Forty-three dollars.
No bag.
A Nirvana shirt in forty-five-degree weather.
He’d been trying to get through to Logan for weeks. He’d watched and waited and stayed close without crowding, trying to let the kid come to him at his own pace.
But he hadn’t seen this coming.
His mind went sideways and landed somewhere he hadn’t meant to go— Greta at her kitchen table with a photo of a girl who’d been sixteen when she walked into the dark and didn’t come back.
Fifteen years of flyers. Fifteen years of unanswered leads.
A case the sheriff’s department had filed under runaway and never reopened.
He straightened and stared up the highway.
Christ. What if his son had hitched a ride with someone? And what if that someone turned out to be dangerous?
No. No, he didn’t think Logan would do that. For all of the kid’s anger, he wasn’t stupid.
So he was still somewhere in town. He could be tracked by the better-trained dog.
There was only one person he knew who had a well-trained dog and knew how to find someone in the dark, and she lived across the street…
He turned and ran back to Maple. King loped at his side, paws thumping the pavement.
Greta opened the door before he finished knocking. She must have watched him come steamrolling up Maple. “What’s wrong?”
He gave it to her straight. “Logan is missing. King lost his scent at the Conoco.”
She swore and turned back into the house.
He stood in the doorway, King panting hard beside him, and listened. The jangle of Atlas’s working harness coming off the hook. The scrape of boots. The zip of her SAR vest. He’d watched her gear up before, but this was different.

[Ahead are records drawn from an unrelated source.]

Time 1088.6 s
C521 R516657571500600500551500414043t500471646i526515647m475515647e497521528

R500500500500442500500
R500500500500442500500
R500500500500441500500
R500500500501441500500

She came back to the door in under ninety seconds. Atlas was in full gear at her left knee, his orange harness a match for King’s, his whole body pitched forward, all but vibrating to get on with the job.
“How long since the school lost him?” she asked, pulling the door shut behind her.
“Three, maybe four hours.”
She nodded. Said nothing else.
He was grateful for that more than he had words for, so he didn’t try.